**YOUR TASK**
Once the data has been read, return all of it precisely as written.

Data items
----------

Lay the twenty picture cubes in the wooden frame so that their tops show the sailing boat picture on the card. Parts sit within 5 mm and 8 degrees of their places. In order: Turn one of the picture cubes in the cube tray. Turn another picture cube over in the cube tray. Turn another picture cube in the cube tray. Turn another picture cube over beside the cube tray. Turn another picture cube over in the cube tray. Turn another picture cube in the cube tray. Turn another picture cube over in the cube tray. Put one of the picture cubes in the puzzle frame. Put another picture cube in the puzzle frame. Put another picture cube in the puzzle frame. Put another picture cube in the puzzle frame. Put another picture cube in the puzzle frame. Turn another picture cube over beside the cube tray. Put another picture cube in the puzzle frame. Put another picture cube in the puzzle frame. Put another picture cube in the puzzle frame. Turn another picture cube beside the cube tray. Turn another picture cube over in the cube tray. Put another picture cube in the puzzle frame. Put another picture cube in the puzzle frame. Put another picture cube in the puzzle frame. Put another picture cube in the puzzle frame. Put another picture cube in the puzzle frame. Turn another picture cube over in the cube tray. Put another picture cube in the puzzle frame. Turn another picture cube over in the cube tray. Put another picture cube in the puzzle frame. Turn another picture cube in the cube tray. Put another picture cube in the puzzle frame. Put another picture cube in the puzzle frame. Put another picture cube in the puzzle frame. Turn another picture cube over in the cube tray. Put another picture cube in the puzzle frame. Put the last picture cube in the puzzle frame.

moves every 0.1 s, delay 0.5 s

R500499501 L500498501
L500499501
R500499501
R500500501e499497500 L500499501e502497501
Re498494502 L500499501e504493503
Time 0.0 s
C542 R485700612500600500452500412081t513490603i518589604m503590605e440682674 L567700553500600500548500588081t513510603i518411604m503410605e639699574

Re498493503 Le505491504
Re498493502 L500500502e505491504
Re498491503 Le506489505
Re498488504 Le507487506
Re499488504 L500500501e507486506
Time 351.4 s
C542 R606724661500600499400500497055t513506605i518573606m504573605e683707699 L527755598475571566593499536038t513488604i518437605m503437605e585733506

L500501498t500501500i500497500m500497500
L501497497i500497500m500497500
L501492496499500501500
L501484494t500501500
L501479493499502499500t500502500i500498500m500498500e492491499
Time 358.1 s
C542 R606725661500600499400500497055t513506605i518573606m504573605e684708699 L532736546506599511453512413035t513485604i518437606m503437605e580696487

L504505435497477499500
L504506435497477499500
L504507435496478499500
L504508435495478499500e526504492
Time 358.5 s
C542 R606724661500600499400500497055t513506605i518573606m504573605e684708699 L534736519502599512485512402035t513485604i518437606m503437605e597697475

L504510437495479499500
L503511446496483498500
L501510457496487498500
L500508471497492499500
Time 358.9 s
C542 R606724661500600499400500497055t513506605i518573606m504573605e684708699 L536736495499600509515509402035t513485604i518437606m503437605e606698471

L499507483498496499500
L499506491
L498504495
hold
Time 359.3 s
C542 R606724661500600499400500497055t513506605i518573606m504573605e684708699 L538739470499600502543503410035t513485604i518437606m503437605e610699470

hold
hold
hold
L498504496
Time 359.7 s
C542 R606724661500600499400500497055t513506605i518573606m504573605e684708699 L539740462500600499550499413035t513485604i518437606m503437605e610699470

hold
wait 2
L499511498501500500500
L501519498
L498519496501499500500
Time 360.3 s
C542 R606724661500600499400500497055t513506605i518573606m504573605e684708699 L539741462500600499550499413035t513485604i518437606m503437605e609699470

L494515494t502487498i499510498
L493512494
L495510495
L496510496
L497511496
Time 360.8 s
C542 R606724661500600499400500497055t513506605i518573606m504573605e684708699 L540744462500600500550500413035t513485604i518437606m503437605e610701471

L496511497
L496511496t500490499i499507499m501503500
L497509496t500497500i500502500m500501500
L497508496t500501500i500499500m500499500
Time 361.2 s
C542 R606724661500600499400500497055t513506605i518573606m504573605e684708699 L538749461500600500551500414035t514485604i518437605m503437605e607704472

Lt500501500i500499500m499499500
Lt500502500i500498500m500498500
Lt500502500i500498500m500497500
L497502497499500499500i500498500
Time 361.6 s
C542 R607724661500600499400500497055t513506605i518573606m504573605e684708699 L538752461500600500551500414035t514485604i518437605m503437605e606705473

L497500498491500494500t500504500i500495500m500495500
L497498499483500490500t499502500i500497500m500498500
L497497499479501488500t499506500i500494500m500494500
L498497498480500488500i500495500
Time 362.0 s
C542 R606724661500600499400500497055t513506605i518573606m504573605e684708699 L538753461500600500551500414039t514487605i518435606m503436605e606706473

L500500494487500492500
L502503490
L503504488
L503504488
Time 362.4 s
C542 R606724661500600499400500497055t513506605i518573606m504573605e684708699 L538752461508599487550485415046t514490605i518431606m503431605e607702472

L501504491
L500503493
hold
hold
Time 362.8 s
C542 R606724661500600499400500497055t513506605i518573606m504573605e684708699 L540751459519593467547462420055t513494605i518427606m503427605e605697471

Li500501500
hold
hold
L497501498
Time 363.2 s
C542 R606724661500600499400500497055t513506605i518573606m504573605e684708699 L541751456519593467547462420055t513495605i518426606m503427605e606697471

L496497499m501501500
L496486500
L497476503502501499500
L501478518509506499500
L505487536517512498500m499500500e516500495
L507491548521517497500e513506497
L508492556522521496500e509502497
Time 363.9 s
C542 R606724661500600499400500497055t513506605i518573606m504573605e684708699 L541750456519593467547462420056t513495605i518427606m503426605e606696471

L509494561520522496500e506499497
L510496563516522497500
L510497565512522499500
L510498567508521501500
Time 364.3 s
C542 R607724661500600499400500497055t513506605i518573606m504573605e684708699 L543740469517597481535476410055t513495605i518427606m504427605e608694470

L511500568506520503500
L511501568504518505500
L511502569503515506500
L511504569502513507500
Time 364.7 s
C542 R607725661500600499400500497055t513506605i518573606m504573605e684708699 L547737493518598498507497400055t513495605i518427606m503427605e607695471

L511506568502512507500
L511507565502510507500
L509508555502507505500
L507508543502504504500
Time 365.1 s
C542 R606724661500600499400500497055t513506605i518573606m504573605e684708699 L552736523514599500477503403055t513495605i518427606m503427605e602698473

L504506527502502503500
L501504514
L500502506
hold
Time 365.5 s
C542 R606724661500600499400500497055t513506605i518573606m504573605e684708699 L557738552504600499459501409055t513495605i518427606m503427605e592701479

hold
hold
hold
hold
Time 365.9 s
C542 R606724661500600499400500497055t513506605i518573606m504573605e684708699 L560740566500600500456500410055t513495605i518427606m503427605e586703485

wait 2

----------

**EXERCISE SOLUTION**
Lay the twenty picture cubes in the wooden frame so that their tops show the sailing boat picture on the card. Parts sit within 5 mm and 8 degrees of their places. In order: Turn one of the picture cubes in the cube tray. Turn another picture cube over in the cube tray. Turn another picture cube in the cube tray. Turn another picture cube over beside the cube tray. Turn another picture cube over in the cube tray. Turn another picture cube in the cube tray. Turn another picture cube over in the cube tray. Put one of the picture cubes in the puzzle frame. Put another picture cube in the puzzle frame. Put another picture cube in the puzzle frame. Put another picture cube in the puzzle frame. Put another picture cube in the puzzle frame. Turn another picture cube over beside the cube tray. Put another picture cube in the puzzle frame. Put another picture cube in the puzzle frame. Put another picture cube in the puzzle frame. Turn another picture cube beside the cube tray. Turn another picture cube over in the cube tray. Put another picture cube in the puzzle frame. Put another picture cube in the puzzle frame. Put another picture cube in the puzzle frame. Put another picture cube in the puzzle frame. Put another picture cube in the puzzle frame. Turn another picture cube over in the cube tray. Put another picture cube in the puzzle frame. Turn another picture cube over in the cube tray. Put another picture cube in the puzzle frame. Turn another picture cube in the cube tray. Put another picture cube in the puzzle frame. Put another picture cube in the puzzle frame. Put another picture cube in the puzzle frame. Turn another picture cube over in the cube tray. Put another picture cube in the puzzle frame. Put the last picture cube in the puzzle frame.

moves every 0.1 s, delay 0.5 s

R500499501 L500498501
L500499501
R500499501
R500500501e499497500 L500499501e502497501
Re498494502 L500499501e504493503
Time 0.0 s
C542 R485700612500600500452500412081t513490603i518589604m503590605e440682674 L567700553500600500548500588081t513510603i518411604m503410605e639699574

Re498493503 Le505491504
Re498493502 L500500502e505491504
Re498491503 Le506489505
Re498488504 Le507487506
Re499488504 L500500501e507486506
Time 351.4 s
C542 R606724661500600499400500497055t513506605i518573606m504573605e683707699 L527755598475571566593499536038t513488604i518437605m503437605e585733506

L500501498t500501500i500497500m500497500
L501497497i500497500m500497500
L501492496499500501500
L501484494t500501500
L501479493499502499500t500502500i500498500m500498500e492491499
Time 358.1 s
C542 R606725661500600499400500497055t513506605i518573606m504573605e684708699 L532736546506599511453512413035t513485604i518437606m503437605e580696487

L504505435497477499500
L504506435497477499500
L504507435496478499500
L504508435495478499500e526504492
Time 358.5 s
C542 R606724661500600499400500497055t513506605i518573606m504573605e684708699 L534736519502599512485512402035t513485604i518437606m503437605e597697475

L504510437495479499500
L503511446496483498500
L501510457496487498500
L500508471497492499500
Time 358.9 s
C542 R606724661500600499400500497055t513506605i518573606m504573605e684708699 L536736495499600509515509402035t513485604i518437606m503437605e606698471

L499507483498496499500
L499506491
L498504495
hold
Time 359.3 s
C542 R606724661500600499400500497055t513506605i518573606m504573605e684708699 L538739470499600502543503410035t513485604i518437606m503437605e610699470

hold
hold
hold
L498504496
Time 359.7 s
C542 R606724661500600499400500497055t513506605i518573606m504573605e684708699 L539740462500600499550499413035t513485604i518437606m503437605e610699470

hold
wait 2
L499511498501500500500
L501519498
L498519496501499500500
Time 360.3 s
C542 R606724661500600499400500497055t513506605i518573606m504573605e684708699 L539741462500600499550499413035t513485604i518437606m503437605e609699470

L494515494t502487498i499510498
L493512494
L495510495
L496510496
L497511496
Time 360.8 s
C542 R606724661500600499400500497055t513506605i518573606m504573605e684708699 L540744462500600500550500413035t513485604i518437606m503437605e610701471

L496511497
L496511496t500490499i499507499m501503500
L497509496t500497500i500502500m500501500
L497508496t500501500i500499500m500499500
Time 361.2 s
C542 R606724661500600499400500497055t513506605i518573606m504573605e684708699 L538749461500600500551500414035t514485604i518437605m503437605e607704472

Lt500501500i500499500m499499500
Lt500502500i500498500m500498500
Lt500502500i500498500m500497500
L497502497499500499500i500498500
Time 361.6 s
C542 R607724661500600499400500497055t513506605i518573606m504573605e684708699 L538752461500600500551500414035t514485604i518437605m503437605e606705473

L497500498491500494500t500504500i500495500m500495500
L497498499483500490500t499502500i500497500m500498500
L497497499479501488500t499506500i500494500m500494500
L498497498480500488500i500495500
Time 362.0 s
C542 R606724661500600499400500497055t513506605i518573606m504573605e684708699 L538753461500600500551500414039t514487605i518435606m503436605e606706473

L500500494487500492500
L502503490
L503504488
L503504488
Time 362.4 s
C542 R606724661500600499400500497055t513506605i518573606m504573605e684708699 L538752461508599487550485415046t514490605i518431606m503431605e607702472

L501504491
L500503493
hold
hold
Time 362.8 s
C542 R606724661500600499400500497055t513506605i518573606m504573605e684708699 L540751459519593467547462420055t513494605i518427606m503427605e605697471

Li500501500
hold
hold
L497501498
Time 363.2 s
C542 R606724661500600499400500497055t513506605i518573606m504573605e684708699 L541751456519593467547462420055t513495605i518426606m503427605e606697471

L496497499m501501500
L496486500
L497476503502501499500
L501478518509506499500
L505487536517512498500m499500500e516500495
L507491548521517497500e513506497
L508492556522521496500e509502497
Time 363.9 s
C542 R606724661500600499400500497055t513506605i518573606m504573605e684708699 L541750456519593467547462420056t513495605i518427606m503426605e606696471

L509494561520522496500e506499497
L510496563516522497500
L510497565512522499500
L510498567508521501500
Time 364.3 s
C542 R607724661500600499400500497055t513506605i518573606m504573605e684708699 L543740469517597481535476410055t513495605i518427606m504427605e608694470

L511500568506520503500
L511501568504518505500
L511502569503515506500
L511504569502513507500
Time 364.7 s
C542 R607725661500600499400500497055t513506605i518573606m504573605e684708699 L547737493518598498507497400055t513495605i518427606m503427605e607695471

L511506568502512507500
L511507565502510507500
L509508555502507505500
L507508543502504504500
Time 365.1 s
C542 R606724661500600499400500497055t513506605i518573606m504573605e684708699 L552736523514599500477503403055t513495605i518427606m503427605e602698473

L504506527502502503500
L501504514
L500502506
hold
Time 365.5 s
C542 R606724661500600499400500497055t513506605i518573606m504573605e684708699 L557738552504600499459501409055t513495605i518427606m503427605e592701479

hold
hold
hold
hold
Time 365.9 s
C542 R606724661500600499400500497055t513506605i518573606m504573605e684708699 L560740566500600500456500410055t513495605i518427606m503427605e586703485

wait 2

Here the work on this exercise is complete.